Early in the New Year the signs were ominous that something unusual was about to happen. Massive cold pooling to our North-East on the 5th January 1987 were giving temps of -35c in Finland and further East inSiberia -76f :blink: :blink: These mind numbingly temps were on a collision course with the British Isles. By Sat 10th the wind had swung around to the North East and a huge High Pressure area was established over Scandinavia and so the scene was set.

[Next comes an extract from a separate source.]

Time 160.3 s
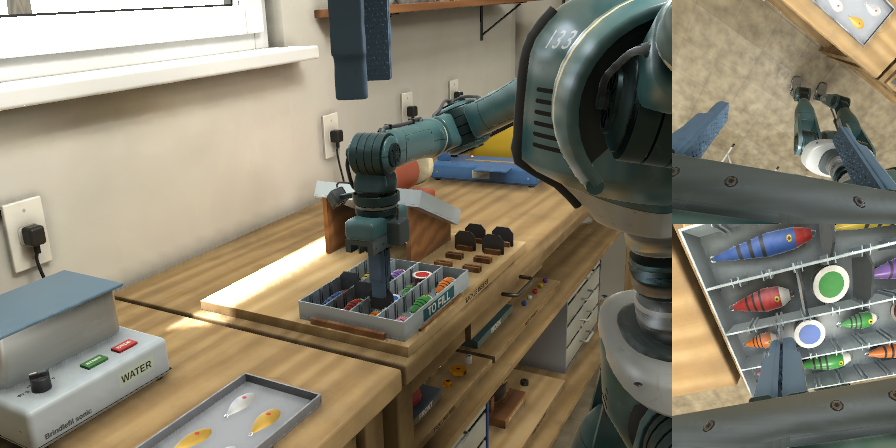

On Sunday 11th Jan Essex had already recieved 5" ( 12cm ) of level snow and the BBC Forecast for the week ahead was dire (Not if you were a snow lover) Over the next few days the cold intensified. On Monday 12th Southends top temperature was an amazing Minus 10c and the sea froze for 700 yards from Westcliff to Southend. This Monday was the lowest daytime temperature recorded in the 20th Century for Southend and it was unusual for heavy snow to fall in these low temps and was almost unprecedented. Myraids of fine powdery snowflakes whirled in From the North Sea, generated by its reletive warmth. Rising columns of air, cooling and condensing, produced almost non stop heavy snow showers throughout Tuesday 13th Jan and a huge clear up operation was underway. In South East Essex supplies of 60,000 tons of Salt were needed. By Wednesday 14th Southend had accumalated 2 level feet of snow, with 85cm at Thundersley and Leigh On Sea. This was just the start and worse was to follow as the wind strenthened on the Wednesday to create a magical scene as powder snow was whipped up into huge drifts. The savage winds roared over fields whipping the snow into blinding clouds. Mersea. Tiptree, Halstead and Maldon were completely cut off, and all villages between Clacton and Lowestoft were isolated. The next problem was panic buying from the shops that HAD Supplies. 400 Of the 700 Schools closed in the county. There were countless stories of Babies being born in Ambulances stuck in drifts and such. One totally buried car was bulldozed out at Southminster and a Police Patrol on the A12 saw just 1 traveller with no apparant problem, he was ski-ing in the fast lane near Chelmsford.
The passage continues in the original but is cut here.